For those who care to feast on a buffet of pro-tenant renewal option appetizers, I’ll conclude this segment with a hybrid example of what, on occasion, we have been successful in negotiating with a “market or advocate challenged” landlord:
“Tenant or Tenant’s parent, affiliate, subsidiary or permitted assignee or subtenant shall have the right to renew this Lease (“Renewal Option”) at its option for two (2) additional terms of five (5) years each (“First Renewal Term” and “Second Renewal Term”, respectively). Such Renewal Options shall be exercised by Tenant no later than nine (9) months prior to the term expiration date of the Lease. The Base Rent for the First Renewal Term (“First Renewal Rent”) shall be subject to a 5% rental escalation from Year 10, and the Base Rent for the Second Renewal Rent shall be at 95% of FMV. Years 12 through 15 and Years 17 through 20 shall be subject to annual 2.5% increases. FMV to be determined based upon all relevant market conditions. For the First Renewal Term, landlord in the form of a free fixed rent credit, shall provide tenant with a $15 psf tenant improvement allowance for paint, flooring and other decorative purposes. As to making its determination of the FMV of the Premises, the appraisers shall take into account “relevant market factors” by taking into account all then-relevant market conditions, including the then-current rentals and/or licenses of comparable space and similar properties in the local rental market as of the appraisal date, as well as other relevant market conditions (e.g., what a willing non-sublease tenant would pay and a willing landlord would accept on a non-sublease, non-renewal basis, for unencumbered space comparable to the Premises giving appropriate consideration to market concessions and to all economic terms, including length of lease term, size and location of premises, and whether tenant improvements or allowance are or are not being provided for such comparable space and whether or not brokerage commissions and free rent concessions are being paid and/or granted, respectively).”
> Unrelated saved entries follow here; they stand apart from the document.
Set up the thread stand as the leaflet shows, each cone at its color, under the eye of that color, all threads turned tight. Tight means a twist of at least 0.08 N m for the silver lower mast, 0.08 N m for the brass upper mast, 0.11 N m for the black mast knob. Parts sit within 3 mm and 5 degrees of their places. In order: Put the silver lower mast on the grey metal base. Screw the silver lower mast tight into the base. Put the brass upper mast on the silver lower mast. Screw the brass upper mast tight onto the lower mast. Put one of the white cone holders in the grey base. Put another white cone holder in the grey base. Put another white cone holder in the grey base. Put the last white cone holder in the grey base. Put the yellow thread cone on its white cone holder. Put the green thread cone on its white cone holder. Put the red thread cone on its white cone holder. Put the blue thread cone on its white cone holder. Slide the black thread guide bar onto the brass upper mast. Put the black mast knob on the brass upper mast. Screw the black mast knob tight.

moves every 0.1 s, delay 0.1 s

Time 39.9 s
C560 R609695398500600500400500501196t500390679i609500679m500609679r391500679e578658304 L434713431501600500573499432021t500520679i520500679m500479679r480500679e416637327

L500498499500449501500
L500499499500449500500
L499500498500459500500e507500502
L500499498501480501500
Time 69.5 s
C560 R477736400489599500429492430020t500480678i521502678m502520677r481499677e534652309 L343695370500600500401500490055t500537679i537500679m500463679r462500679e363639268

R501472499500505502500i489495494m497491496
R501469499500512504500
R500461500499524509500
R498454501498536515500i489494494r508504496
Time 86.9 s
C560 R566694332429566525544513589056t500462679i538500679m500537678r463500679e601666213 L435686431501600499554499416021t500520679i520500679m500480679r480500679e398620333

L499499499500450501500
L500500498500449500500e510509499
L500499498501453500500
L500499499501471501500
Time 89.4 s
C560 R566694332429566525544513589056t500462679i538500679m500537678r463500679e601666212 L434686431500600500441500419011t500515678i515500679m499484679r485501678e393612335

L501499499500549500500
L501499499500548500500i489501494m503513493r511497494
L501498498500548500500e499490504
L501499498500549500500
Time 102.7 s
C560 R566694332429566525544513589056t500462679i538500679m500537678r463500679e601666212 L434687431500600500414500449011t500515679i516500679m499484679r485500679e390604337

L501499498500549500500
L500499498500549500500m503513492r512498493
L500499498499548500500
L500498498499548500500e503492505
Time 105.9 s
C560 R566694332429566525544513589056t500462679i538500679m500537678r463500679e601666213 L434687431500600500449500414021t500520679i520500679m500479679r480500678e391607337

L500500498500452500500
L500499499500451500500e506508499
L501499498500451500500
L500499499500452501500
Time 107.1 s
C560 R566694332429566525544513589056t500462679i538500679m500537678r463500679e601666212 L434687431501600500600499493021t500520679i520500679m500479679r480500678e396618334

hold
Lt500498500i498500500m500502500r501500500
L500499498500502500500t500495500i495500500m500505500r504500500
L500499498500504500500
In closing, I’m hopeful that the foregoing was able to enlighten yet educate advocates on all sides of the bargaining table when it comes to – as the song titles of both Pitbull and The Black Eyed Peas go, a landlord and tenant’s mantra of “Don’t Stop the Party” that is the potential extension of their lease term. Until the next segment of “Time for a Leasing Intervention?,” be well my friends, and may your Leasing REality be a fruitful one!